The results of determination of the dynamic loading of a container in the longitudinal plane demonstrated that the maximum accelerations amounted to about 40.0 m/s² (Figure 7). The acceleration value obtained was 65% lower than the acceleration to the standard container. The mathematical model built included the longitudinal displacements of a flat car loaded with containers.

The strength characteristics of a container were defined with the strength calculation by means of the finite element method in the SolidWorks Simulation software. The maximum stresses to a container were about 200 MPa; they were concentrated near the front fittings and the maximum displacements were about 4 mm (Figure 11). Thus, the strength of a container was provided.

Further research in the field will include the experimental determination of the loading of a container; it can be fulfilled with the application of the strain measurement method.

This research can be used in the development of innovative structures of containers, which can increase the efficiency of railway operations.

9. Conclusions

1. The study deals with the measures for improving the bearing structure of a container. The special feature of this container is its convex walls. The loading of the container structure can be decreased by means of elastic elements in fittings and cross bearers.

2. The authors determined the dynamic loading of a container in the vertical plane. The research was based on a flat car loaded with four containers.

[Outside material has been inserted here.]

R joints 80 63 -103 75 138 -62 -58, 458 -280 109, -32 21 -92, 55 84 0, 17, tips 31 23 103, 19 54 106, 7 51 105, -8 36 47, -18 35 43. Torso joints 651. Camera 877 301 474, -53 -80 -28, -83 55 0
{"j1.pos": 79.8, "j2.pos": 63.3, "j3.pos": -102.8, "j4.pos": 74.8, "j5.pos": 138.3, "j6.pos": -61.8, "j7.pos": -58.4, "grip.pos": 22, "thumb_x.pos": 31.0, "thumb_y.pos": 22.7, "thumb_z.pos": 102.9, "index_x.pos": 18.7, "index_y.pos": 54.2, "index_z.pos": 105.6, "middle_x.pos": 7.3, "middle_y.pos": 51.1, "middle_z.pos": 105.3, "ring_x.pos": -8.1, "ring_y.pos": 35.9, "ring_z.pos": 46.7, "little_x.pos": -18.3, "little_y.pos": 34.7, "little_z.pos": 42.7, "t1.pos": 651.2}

The linkage between the containers and the frame was taken as elastic. The maximum accelerations on a constrainer were about 2.0 m/s². The acceleration value obtained was 20% lower than the acceleration to the standard container.

3. The study deals with determination of the dynamic loading of a container in the longitudinal plane. The maximum accelerations to a constrainer were about 40.0 m/s². The acceleration value obtained was 65% lower than the acceleration to the standard container.

4. The authors determined the strength characteristics of the bearing structure of a container. The calculation was carried out with the finite element method. It was found that the maximum stresses to a container were about 200 MPa; they were concentrated near the front fittings. The maximum displacements were recorded in the cross bearers of the base and amounted to about 4 mm. The maximum deformations were 1.908 × 10³. Thus, the strength of a container was provided.